唯物論者

唯物論の再構築

唯物論7(弁証法的唯物論)

2012-02-13 00:45:25 | 唯物論

 ヘーゲル弁証法が現象を対象の単なる一つの断面として扱ったのに対し、現象学は現象を認識主体が対峙する対象そのものとして扱う。例えば、月は地球にその裏面を見せないが、その実体は裏面をもっている。ヘーゲル弁証法なら、地上から見た月はその裏面を隠した一面的現象にすぎない。しかし現象学なら、その裏面の無い月こそが、地上の人類にとっての本来の現象である。文学的とも見えるこの現象学の考え方は、認識における現象と真理の一致を可能にする唯一の方法である。もちろんヘーゲル弁証法でも、現象と真理の一致は果たされている。しかしその一致は、意識に陣取る古い真理と、直観が指し示す新しい真理との間の戦いで、新しい真理が勝利した後にようやく実現されるものである。
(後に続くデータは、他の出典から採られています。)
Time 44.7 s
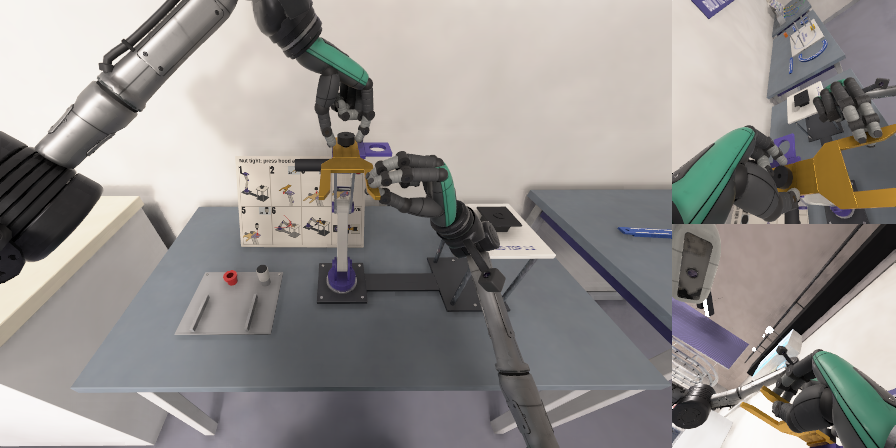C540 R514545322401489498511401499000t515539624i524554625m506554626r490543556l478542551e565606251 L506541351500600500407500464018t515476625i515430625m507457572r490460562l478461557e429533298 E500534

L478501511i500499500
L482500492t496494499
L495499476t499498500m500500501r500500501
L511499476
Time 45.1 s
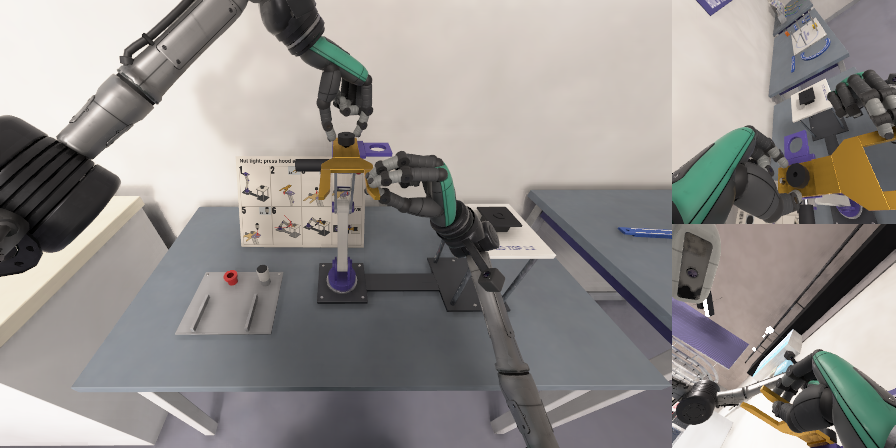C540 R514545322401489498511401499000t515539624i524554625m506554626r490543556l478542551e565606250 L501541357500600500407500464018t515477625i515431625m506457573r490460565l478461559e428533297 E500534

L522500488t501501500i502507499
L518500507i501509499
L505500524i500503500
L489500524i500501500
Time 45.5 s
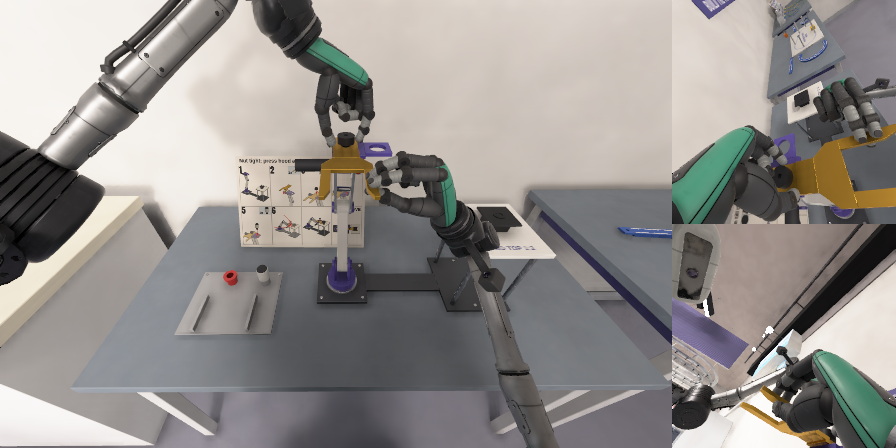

古い真理が勝利する場合は、直観が指し示す新しい真理は虚偽に扱われる。実際にはヘーゲルにおける絶対理念は、この意識に陣取る古い真理にすぎない。一方で弁証法的唯物論における物質とは、この直観が指し示す新しい真理である。この新しい真理が体現するのは、概念に対抗する直観であり、一般に対する個別であり、観念に対する事実である。このことは、現象学と唯物論の両思想は、その哲学体系が全く異なるにも関らず、出発点が同じであるのを示している。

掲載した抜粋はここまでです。